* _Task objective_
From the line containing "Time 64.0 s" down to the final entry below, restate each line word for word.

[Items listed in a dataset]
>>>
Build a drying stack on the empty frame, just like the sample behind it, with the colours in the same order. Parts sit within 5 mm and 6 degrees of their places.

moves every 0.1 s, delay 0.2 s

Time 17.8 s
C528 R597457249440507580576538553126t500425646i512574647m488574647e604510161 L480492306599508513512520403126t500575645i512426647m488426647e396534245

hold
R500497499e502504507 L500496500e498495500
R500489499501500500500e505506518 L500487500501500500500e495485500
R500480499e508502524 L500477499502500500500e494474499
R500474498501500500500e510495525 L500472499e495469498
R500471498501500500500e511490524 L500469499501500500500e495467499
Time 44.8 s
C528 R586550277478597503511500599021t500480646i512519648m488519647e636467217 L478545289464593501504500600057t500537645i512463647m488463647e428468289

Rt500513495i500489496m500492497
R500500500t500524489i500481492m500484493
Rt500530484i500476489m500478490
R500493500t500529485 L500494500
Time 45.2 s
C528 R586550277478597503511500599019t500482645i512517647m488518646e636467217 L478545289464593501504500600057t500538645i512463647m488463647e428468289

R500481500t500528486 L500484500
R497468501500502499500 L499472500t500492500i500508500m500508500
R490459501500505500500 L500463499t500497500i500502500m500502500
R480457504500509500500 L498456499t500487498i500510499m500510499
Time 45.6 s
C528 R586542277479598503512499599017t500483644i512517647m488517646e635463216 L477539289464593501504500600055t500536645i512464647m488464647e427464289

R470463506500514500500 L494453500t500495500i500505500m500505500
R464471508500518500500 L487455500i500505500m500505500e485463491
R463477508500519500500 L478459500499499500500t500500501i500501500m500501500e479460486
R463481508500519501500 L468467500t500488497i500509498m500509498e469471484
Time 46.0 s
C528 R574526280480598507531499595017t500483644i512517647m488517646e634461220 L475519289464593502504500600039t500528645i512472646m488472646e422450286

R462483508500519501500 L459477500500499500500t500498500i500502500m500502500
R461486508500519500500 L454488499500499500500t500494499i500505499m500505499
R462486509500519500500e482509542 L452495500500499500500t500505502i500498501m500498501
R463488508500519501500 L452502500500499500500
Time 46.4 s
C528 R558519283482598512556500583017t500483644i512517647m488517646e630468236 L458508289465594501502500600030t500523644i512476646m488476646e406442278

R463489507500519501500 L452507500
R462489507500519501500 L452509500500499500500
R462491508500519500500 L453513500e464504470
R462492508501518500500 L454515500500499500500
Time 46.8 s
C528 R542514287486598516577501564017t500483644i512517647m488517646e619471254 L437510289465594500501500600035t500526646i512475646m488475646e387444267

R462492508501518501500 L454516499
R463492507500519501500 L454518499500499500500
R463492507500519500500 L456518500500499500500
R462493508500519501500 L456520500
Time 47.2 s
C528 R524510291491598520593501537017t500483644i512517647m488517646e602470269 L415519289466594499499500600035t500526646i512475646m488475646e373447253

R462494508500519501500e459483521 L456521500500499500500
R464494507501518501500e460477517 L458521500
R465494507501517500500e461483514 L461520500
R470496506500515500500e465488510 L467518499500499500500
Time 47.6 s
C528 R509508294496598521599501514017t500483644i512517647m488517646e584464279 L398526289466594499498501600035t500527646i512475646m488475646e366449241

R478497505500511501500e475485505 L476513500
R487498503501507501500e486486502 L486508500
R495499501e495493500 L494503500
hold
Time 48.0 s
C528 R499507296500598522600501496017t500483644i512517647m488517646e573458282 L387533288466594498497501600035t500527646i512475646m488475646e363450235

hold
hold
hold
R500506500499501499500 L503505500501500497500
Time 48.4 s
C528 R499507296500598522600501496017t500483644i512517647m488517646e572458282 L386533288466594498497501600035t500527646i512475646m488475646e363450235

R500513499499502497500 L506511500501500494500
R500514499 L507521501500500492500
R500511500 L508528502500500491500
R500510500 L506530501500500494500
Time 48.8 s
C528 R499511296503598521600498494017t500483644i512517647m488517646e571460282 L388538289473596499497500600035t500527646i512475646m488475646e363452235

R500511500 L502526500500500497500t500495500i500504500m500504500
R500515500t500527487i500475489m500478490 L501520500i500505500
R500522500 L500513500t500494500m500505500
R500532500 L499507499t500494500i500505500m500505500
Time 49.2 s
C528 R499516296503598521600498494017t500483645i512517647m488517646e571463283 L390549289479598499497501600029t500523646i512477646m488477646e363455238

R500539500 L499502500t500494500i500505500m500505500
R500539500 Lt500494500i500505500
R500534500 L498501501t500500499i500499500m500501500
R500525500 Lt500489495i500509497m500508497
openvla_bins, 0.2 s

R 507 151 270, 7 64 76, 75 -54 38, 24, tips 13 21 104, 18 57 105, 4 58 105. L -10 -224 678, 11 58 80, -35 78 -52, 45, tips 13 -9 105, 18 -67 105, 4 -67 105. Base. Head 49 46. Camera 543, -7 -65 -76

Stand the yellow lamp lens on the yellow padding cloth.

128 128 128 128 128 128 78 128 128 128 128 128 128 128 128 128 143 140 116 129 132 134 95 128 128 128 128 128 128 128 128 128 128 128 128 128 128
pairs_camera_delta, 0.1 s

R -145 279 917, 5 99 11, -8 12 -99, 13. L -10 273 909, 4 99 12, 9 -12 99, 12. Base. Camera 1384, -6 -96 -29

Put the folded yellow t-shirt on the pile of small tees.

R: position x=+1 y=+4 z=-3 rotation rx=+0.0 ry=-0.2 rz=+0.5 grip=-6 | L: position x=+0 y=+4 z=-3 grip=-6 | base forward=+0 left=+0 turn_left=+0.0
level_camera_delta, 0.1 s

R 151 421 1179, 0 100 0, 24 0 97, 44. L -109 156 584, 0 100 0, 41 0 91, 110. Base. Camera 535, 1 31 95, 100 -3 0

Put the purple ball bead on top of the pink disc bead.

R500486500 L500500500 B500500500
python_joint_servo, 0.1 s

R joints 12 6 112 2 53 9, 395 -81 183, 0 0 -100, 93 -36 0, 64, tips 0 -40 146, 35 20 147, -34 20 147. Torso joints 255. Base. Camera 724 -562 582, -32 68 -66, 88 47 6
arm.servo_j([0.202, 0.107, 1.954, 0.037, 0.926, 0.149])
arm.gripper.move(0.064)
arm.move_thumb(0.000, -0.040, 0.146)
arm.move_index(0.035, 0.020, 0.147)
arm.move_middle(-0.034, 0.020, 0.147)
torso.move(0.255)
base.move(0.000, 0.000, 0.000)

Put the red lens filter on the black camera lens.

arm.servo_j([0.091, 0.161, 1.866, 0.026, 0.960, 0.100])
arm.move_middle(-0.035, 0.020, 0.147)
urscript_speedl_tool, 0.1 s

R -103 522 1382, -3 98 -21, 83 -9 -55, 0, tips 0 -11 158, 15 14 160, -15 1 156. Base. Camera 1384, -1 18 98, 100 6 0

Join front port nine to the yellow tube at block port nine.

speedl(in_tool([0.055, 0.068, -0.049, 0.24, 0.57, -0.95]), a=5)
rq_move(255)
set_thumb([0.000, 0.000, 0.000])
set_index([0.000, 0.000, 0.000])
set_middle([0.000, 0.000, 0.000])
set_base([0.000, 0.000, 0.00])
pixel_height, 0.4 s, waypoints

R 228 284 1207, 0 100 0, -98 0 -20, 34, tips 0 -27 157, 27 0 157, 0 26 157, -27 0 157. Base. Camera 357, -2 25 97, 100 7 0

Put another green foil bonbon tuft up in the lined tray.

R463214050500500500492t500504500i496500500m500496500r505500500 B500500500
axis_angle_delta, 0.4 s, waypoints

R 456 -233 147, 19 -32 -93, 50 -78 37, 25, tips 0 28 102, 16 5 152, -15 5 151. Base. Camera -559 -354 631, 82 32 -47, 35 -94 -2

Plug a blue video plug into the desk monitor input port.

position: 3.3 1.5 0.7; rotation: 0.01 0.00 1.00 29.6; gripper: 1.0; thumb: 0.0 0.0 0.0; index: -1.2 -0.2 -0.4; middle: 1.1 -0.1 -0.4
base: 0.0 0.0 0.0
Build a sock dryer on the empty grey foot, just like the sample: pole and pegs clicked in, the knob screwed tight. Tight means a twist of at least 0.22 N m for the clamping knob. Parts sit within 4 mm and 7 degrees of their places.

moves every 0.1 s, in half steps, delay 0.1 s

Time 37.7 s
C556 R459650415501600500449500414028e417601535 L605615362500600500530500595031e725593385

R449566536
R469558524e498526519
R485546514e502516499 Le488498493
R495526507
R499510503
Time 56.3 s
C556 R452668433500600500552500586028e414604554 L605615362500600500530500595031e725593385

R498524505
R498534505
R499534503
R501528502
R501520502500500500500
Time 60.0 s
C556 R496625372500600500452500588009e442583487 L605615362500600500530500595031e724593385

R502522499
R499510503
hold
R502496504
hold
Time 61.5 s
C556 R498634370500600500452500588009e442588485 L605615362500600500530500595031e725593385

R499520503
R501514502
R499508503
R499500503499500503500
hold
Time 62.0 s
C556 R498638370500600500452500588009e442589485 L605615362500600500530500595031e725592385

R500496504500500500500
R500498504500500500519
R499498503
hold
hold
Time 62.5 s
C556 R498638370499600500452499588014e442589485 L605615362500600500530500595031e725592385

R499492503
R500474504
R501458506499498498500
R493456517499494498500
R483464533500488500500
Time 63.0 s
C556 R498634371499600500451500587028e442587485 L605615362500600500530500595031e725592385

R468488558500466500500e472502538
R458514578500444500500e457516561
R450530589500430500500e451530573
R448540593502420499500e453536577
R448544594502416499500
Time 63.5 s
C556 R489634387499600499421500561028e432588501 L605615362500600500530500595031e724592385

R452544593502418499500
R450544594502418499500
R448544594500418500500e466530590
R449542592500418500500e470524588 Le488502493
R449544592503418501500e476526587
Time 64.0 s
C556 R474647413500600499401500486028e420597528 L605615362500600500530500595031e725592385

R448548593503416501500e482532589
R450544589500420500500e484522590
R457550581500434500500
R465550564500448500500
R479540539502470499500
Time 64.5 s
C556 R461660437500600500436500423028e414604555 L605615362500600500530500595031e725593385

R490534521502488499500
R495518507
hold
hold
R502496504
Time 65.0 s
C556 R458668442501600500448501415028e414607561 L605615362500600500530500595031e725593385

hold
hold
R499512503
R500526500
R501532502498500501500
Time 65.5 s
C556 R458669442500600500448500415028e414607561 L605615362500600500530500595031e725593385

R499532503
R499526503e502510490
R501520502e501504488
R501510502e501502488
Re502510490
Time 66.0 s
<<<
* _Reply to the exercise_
Time 64.0 s
C556 R474647413500600499401500486028e420597528 L605615362500600500530500595031e725592385

R448548593503416501500e482532589
R450544589500420500500e484522590
R457550581500434500500
R465550564500448500500
R479540539502470499500
Time 64.5 s
C556 R461660437500600500436500423028e414604555 L605615362500600500530500595031e725593385

R490534521502488499500
R495518507
hold
hold
R502496504
Time 65.0 s
C556 R458668442501600500448501415028e414607561 L605615362500600500530500595031e725593385

hold
hold
R499512503
R500526500
R501532502498500501500
Time 65.5 s
C556 R458669442500600500448500415028e414607561 L605615362500600500530500595031e725593385

R499532503
R499526503e502510490
R501520502e501504488
R501510502e501502488
Re502510490
Time 66.0 s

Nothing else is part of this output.